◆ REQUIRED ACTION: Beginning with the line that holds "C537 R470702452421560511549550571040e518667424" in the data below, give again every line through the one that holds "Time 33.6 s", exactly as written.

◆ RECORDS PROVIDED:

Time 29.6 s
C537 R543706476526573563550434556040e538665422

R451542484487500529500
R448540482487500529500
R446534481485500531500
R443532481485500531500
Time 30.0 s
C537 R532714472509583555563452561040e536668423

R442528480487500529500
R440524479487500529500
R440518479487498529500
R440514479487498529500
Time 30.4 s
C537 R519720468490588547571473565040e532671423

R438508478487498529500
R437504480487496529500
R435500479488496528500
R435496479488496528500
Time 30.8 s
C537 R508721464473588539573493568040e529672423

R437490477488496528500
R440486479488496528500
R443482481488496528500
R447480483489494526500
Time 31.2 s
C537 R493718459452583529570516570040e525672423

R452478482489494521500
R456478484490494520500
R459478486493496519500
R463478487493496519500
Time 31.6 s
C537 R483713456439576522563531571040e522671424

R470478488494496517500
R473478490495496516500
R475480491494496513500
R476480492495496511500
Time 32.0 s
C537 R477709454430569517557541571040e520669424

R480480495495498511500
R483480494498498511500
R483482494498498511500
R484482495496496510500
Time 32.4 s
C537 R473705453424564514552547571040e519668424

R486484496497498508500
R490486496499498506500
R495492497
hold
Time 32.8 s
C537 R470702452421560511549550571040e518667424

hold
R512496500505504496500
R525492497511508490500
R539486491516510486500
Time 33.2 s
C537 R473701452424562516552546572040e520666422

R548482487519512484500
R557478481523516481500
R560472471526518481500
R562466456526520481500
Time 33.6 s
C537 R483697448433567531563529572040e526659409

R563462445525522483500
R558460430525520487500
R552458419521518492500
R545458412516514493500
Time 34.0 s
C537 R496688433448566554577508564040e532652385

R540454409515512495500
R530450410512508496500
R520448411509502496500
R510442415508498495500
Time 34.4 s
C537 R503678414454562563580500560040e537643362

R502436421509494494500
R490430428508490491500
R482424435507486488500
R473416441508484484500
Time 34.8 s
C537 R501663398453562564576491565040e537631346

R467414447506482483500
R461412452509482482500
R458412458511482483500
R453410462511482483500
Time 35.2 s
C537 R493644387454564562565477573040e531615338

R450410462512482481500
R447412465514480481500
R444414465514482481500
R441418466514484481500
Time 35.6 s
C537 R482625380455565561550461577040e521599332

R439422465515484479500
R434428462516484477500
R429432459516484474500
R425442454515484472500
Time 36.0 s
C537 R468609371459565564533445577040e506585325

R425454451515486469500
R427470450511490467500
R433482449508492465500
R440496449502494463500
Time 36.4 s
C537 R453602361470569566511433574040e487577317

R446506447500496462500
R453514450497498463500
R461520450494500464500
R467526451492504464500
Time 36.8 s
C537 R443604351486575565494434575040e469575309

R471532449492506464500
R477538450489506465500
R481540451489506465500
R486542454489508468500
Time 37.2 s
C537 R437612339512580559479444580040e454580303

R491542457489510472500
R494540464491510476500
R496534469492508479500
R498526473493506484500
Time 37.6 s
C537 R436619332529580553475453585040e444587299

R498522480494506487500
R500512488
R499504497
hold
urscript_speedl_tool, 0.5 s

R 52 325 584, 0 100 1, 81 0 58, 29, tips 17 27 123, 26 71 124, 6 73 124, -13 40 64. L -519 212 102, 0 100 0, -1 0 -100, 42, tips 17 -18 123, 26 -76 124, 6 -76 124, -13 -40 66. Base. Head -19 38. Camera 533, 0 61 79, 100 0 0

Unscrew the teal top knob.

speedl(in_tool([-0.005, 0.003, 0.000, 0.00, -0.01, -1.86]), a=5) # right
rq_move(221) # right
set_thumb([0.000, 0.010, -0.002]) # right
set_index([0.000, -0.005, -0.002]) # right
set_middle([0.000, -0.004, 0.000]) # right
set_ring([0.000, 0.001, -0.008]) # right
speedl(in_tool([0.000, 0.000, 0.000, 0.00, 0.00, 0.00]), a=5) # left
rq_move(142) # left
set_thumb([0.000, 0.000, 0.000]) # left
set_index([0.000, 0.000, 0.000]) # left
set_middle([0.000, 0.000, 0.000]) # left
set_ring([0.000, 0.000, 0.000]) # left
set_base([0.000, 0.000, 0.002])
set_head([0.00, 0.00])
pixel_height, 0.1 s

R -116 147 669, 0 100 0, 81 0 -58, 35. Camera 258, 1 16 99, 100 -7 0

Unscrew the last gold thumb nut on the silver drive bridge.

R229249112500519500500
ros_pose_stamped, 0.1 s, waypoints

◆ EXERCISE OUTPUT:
C537 R470702452421560511549550571040e518667424

hold
R512496500505504496500
R525492497511508490500
R539486491516510486500
Time 33.2 s
C537 R473701452424562516552546572040e520666422

R548482487519512484500
R557478481523516481500
R560472471526518481500
R562466456526520481500
Time 33.6 s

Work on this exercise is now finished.